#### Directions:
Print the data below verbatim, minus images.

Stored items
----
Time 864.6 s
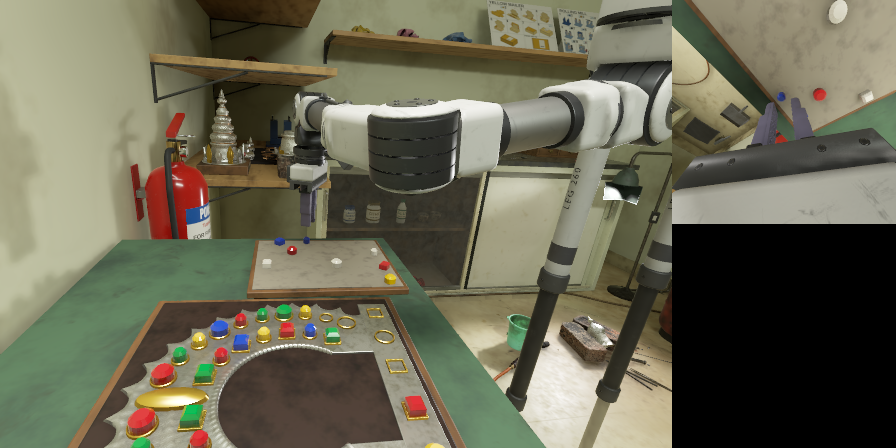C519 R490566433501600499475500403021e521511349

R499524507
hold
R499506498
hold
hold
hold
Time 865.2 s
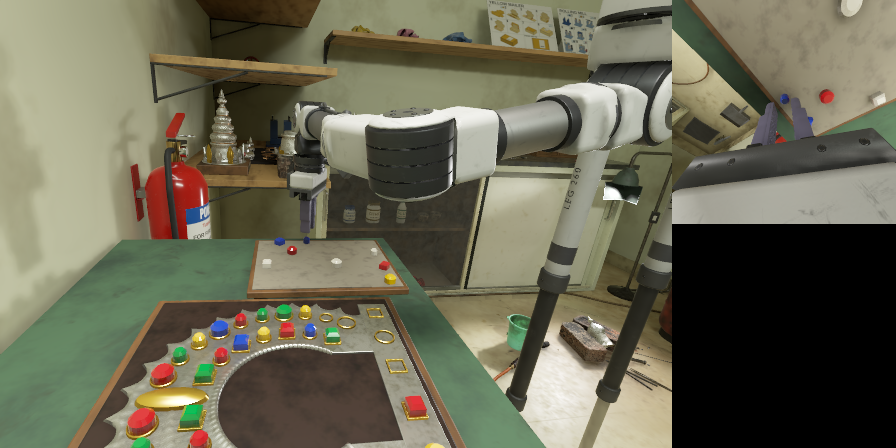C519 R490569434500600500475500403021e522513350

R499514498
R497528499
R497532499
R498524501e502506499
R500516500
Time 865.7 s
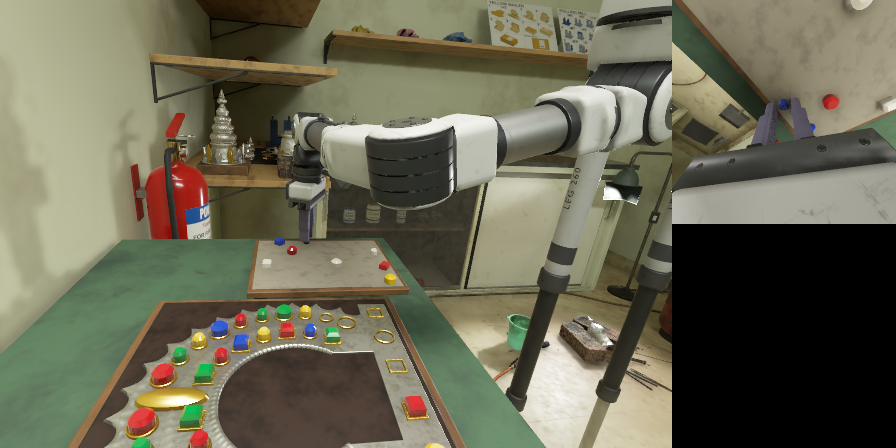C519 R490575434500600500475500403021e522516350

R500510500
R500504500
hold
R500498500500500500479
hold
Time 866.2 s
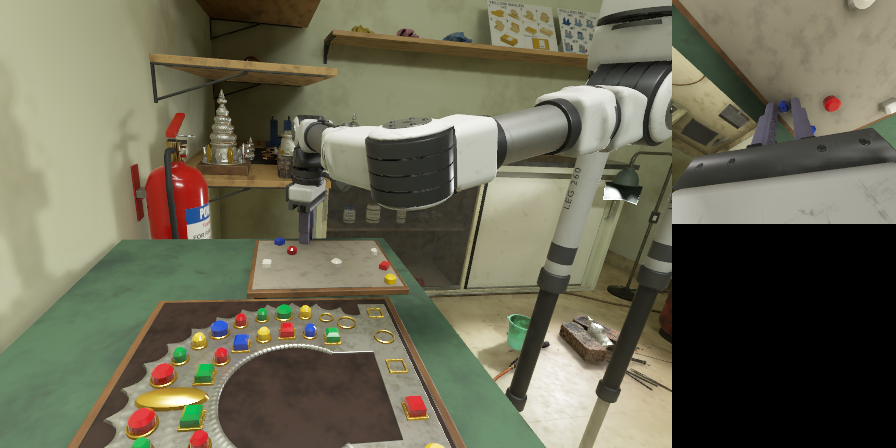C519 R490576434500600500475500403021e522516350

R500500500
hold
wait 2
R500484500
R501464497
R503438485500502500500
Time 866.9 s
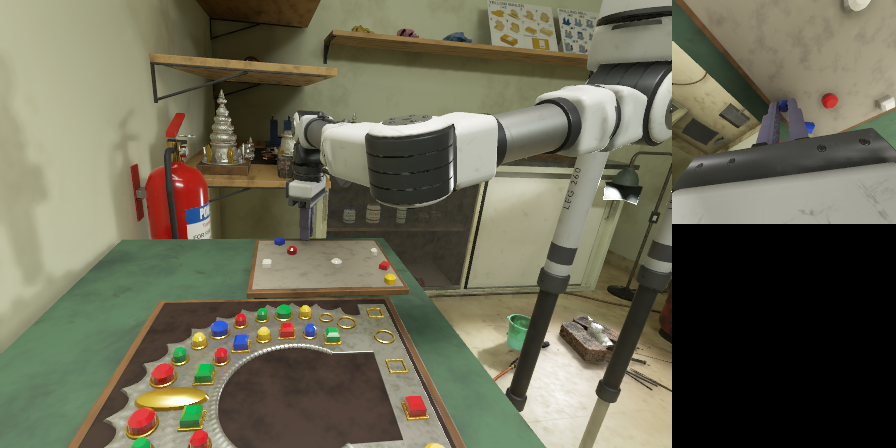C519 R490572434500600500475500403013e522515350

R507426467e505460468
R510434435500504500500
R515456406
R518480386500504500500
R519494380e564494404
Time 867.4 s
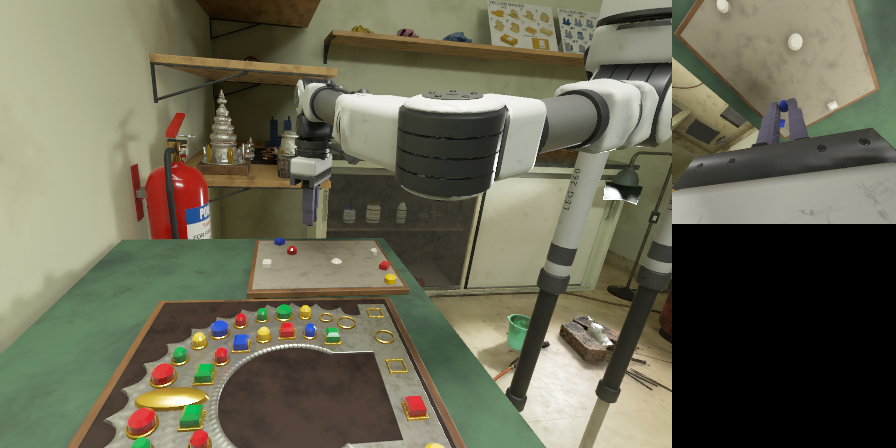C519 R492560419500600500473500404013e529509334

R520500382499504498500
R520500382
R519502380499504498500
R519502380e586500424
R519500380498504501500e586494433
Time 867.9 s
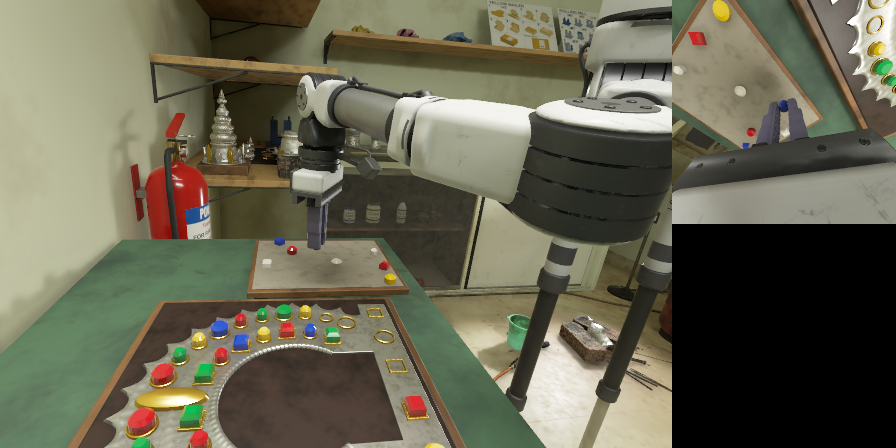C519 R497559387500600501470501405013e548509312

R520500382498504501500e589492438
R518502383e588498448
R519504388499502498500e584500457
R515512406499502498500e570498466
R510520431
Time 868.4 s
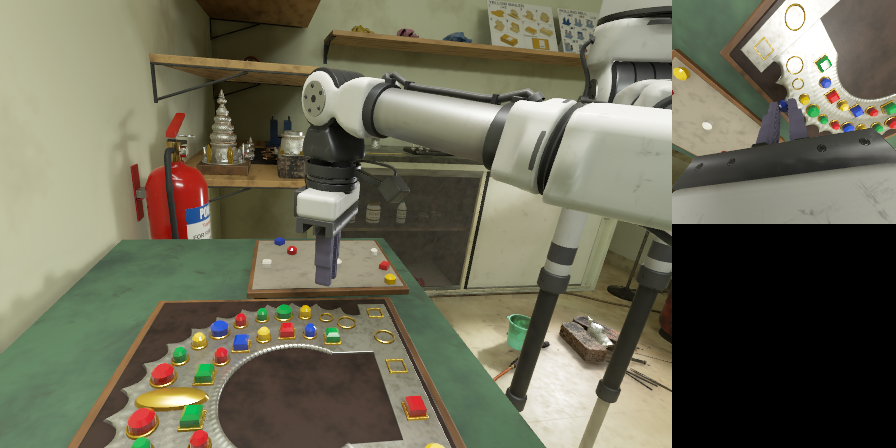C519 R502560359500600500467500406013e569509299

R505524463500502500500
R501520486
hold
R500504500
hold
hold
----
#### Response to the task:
Time 864.6 s
C519 R490566433501600499475500403021e521511349

R499524507
hold
R499506498
hold
hold
hold
Time 865.2 s
C519 R490569434500600500475500403021e522513350

R499514498
R497528499
R497532499
R498524501e502506499
R500516500
Time 865.7 s
C519 R490575434500600500475500403021e522516350

R500510500
R500504500
hold
R500498500500500500479
hold
Time 866.2 s
C519 R490576434500600500475500403021e522516350

R500500500
hold
wait 2
R500484500
R501464497
R503438485500502500500
Time 866.9 s
C519 R490572434500600500475500403013e522515350

R507426467e505460468
R510434435500504500500
R515456406
R518480386500504500500
R519494380e564494404
Time 867.4 s
C519 R492560419500600500473500404013e529509334

R520500382499504498500
R520500382
R519502380499504498500
R519502380e586500424
R519500380498504501500e586494433
Time 867.9 s
C519 R497559387500600501470501405013e548509312

R520500382498504501500e589492438
R518502383e588498448
R519504388499502498500e584500457
R515512406499502498500e570498466
R510520431
Time 868.4 s
C519 R502560359500600500467500406013e569509299

R505524463500502500500
R501520486
hold
R500504500
hold
hold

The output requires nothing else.